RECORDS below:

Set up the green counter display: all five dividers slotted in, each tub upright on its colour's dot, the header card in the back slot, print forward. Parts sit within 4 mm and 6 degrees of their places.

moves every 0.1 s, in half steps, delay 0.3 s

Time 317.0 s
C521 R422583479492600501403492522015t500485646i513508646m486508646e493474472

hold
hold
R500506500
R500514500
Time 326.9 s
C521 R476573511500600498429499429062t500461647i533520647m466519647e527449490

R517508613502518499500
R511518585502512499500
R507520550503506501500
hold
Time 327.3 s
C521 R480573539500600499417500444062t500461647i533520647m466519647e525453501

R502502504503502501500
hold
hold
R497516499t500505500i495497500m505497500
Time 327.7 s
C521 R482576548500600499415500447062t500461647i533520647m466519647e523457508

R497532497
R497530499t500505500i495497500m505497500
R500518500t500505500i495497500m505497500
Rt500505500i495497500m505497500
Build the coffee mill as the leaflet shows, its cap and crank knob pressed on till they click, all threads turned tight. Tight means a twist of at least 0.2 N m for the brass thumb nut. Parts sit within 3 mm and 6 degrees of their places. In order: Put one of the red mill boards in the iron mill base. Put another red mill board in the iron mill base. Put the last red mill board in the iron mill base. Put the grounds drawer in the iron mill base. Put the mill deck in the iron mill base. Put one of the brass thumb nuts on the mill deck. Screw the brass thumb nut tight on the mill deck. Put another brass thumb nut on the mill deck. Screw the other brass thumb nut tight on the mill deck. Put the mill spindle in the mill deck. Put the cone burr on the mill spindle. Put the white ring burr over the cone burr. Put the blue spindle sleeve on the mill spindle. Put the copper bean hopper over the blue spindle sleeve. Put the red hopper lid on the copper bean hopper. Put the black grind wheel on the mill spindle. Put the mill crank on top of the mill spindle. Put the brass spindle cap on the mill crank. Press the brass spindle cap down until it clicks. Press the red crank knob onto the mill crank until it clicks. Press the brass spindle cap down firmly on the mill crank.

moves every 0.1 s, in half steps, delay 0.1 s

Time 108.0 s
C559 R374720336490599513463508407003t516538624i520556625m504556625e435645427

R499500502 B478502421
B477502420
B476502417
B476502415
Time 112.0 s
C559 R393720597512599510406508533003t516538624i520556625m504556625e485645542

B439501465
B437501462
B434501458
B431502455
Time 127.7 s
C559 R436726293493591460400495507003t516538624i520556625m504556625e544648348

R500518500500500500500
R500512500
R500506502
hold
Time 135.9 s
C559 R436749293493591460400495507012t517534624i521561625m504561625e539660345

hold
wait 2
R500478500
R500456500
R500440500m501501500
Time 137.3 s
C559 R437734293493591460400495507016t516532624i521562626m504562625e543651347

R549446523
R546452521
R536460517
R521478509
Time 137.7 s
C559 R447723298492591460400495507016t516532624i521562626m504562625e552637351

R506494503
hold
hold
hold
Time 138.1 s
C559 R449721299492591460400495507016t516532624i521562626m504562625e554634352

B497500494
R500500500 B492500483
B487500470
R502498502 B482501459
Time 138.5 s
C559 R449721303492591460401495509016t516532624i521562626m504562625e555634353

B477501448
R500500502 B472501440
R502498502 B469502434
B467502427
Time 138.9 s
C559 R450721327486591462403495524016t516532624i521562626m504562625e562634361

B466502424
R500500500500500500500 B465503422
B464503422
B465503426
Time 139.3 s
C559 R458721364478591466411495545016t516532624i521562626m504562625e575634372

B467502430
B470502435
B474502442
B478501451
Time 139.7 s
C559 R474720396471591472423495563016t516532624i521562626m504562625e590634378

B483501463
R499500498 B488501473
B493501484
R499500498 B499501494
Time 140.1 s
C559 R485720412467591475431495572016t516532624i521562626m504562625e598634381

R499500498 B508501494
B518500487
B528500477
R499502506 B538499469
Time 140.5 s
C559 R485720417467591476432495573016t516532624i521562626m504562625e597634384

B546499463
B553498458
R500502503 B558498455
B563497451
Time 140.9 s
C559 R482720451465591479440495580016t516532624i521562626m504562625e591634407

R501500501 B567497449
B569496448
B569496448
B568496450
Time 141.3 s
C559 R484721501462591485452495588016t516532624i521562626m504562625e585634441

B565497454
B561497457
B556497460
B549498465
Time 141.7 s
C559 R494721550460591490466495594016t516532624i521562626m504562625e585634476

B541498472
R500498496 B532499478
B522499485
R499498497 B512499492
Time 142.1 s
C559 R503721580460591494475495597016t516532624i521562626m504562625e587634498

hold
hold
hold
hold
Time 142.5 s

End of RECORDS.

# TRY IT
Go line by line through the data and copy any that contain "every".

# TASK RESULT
moves every 0.1 s, in half steps, delay 0.3 s
moves every 0.1 s, in half steps, delay 0.1 s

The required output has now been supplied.